The city anticipates receiving $3.8 million in Special Purpose Local Option Sales Tax (SPLOST) funding in fiscal year 2022-2023. The current special purpose local option sales tax went into effect in April 2018 and will end in March 2024. The city expects to receive a total of $20.52 million in SPLOST funding.
“We do have expenditures [and] we have commitments already, about $12 million for debt service for the Urban Redevelopment Agency. We’ve committed $5.6 million for Atlanta Avenue,” Arnold said. “Again, based off the limitations in the capital improvements fund, I’ve added the budget for [the] South Columbia Drive multiuse path to SPLOST.”
Arnold anticipates additional SPLOST funds will be available for the Reimagine West Howard project.

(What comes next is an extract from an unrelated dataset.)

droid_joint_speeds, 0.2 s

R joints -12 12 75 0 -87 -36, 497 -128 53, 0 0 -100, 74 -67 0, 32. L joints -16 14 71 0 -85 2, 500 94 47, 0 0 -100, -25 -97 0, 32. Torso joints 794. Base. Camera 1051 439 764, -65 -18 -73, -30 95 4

The capital fund tax revenue is expected to increase from $5.26 million to $5.8 million. Capital improvements in the budget include improving Ebster field and installing lighting, conducting a traffic signal study, replacing playground equipment, dugout improvements at McKoy and Oakhurst fields, purchasing a battery powered zero-turn lawn mower and implementing a take home car program at the police department.
City staff also created an American Rescue Plan Act section in the budget to reflect projects using that federal funding. The city received a total of $9.5 million in ARPA funding. Decatur must use the funds by Dec. 31, 2026. The funds will be used to build the public infrastructure for the South Housing Village at Legacy Park, stormwater infrastructure improvements, technology upgrades and COVID-19 testing supplies. The city will also contribute $3 million in ARPA funding to build a track and field at Legacy Park in partnership with City Schools of Decatur.